Is anyone noticing a speed loss with the later versions of macOS? I'm on Monterey 12.7 and have no need/desire to upgrade unless there is a significant performance increase or software necessity. I'm of the mindset that Apple will make older hardware slowly run slower with successive macOS upgrades, insuring the "need" to buy new hardware. That may seem conspiratorial, but... I also believe it's impossible to downgrade to an older version of macOS, once you've updated. Being that macOS is becoming more and more iOS-like and that's the way Apple does things for iOS devices, stands to reason macOS would suffer a similar one-way road...

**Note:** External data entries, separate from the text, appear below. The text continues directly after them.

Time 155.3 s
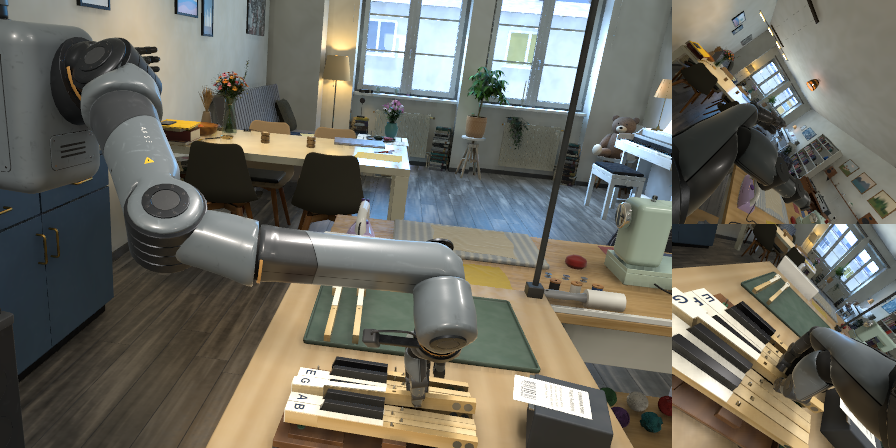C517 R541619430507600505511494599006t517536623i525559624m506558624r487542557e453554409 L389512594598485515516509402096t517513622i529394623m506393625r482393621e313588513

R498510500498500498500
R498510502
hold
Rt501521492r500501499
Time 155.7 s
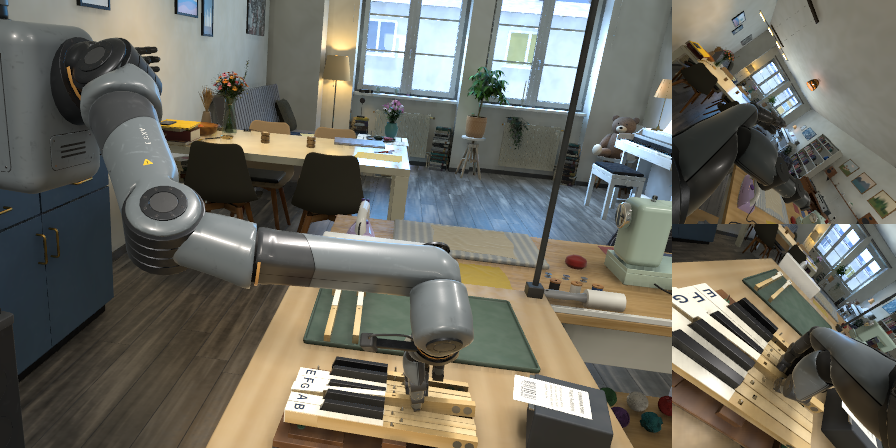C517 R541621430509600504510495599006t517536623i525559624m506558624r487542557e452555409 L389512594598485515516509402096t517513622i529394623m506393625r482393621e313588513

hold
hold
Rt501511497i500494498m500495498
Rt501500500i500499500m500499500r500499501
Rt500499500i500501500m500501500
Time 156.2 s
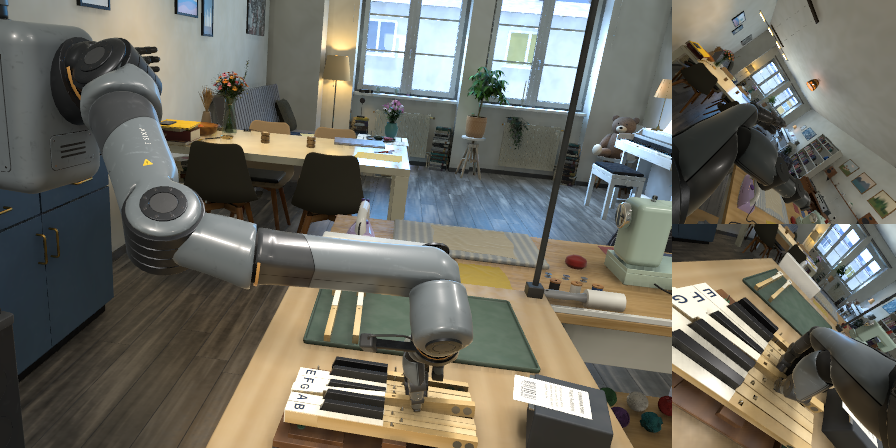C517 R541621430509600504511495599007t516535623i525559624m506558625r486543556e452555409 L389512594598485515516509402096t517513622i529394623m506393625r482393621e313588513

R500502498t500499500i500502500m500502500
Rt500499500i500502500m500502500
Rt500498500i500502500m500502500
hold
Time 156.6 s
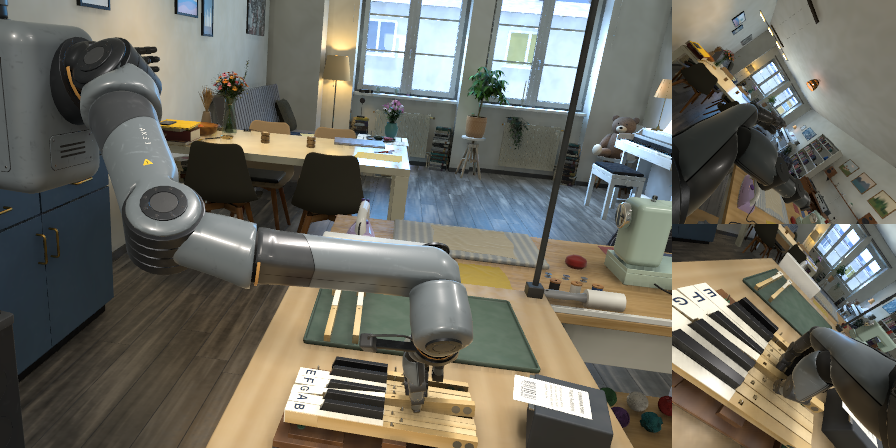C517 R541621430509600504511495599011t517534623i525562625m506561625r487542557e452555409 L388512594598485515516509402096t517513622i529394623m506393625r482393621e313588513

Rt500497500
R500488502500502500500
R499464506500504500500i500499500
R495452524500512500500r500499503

It is possible to downgrade your M1 from Sonoma to Monterey. But it's a PITA. Here's the procedure:
https://forums.macrumors.com/thread...-silicon.2420265/?post=32972521#post-32972521
Alternately, if you have the space, you could test out Sonoma while keeping Monterey. To do that, create a completely separate partition (what Apple calls a "Container"), and install Sonoma on that. You'd probably only need ≈60 GB to install Sonoma and your most important apps. Then if you don't like it, you could delete the partition and continue to use Monterey.
Just make sure you have a full backup before creating a new Container--which you should have anyways.

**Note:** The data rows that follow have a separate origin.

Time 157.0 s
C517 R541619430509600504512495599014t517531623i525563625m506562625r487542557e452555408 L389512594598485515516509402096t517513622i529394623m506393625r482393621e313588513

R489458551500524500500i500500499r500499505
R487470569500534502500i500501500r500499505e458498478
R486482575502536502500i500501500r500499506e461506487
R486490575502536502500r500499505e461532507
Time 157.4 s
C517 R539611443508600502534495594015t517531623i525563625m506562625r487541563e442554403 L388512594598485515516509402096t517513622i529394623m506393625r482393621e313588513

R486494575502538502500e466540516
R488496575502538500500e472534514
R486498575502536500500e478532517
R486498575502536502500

I'd recommend creating a separate Container, rather than doing Apple's default, which is to create a new Volume on your existing Container. Having Sonoma on a separate Container ensures more isolation between Sonoma and Monterey.

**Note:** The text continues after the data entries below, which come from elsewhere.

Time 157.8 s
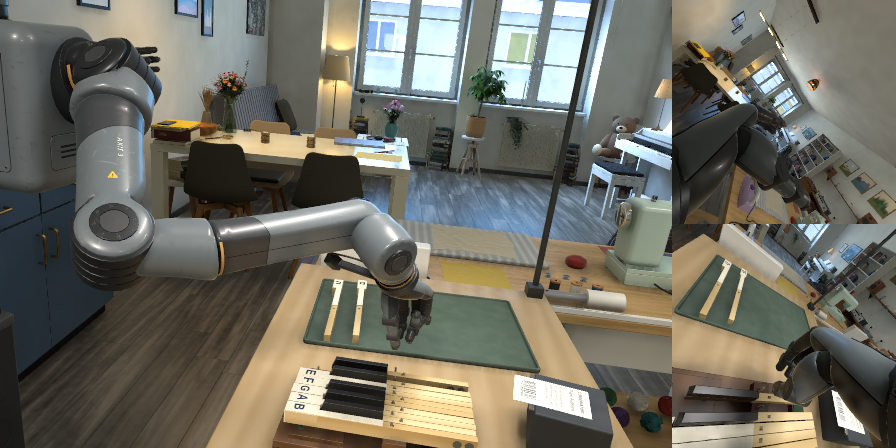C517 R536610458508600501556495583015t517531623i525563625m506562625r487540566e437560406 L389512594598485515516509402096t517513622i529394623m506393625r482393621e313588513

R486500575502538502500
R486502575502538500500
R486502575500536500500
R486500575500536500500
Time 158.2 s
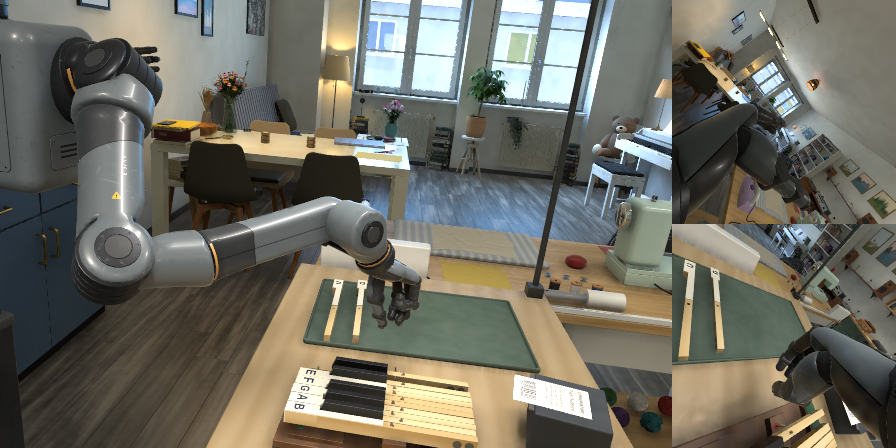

Just two possible downsides:
1) If your work requires all your disks be encrypted, note that when the system creates an additional Container it will also create a separate small unencrypted, and unencryptable, partitition (don't know its purpose, but maybe its required to manage multiple OS's) that will cause your computer to fail the security check.
2) It's possible that installing Sonoma might create irreversible changes to your firmware. I've no idea if that's the case--someone with more expertise than me might be able to answer.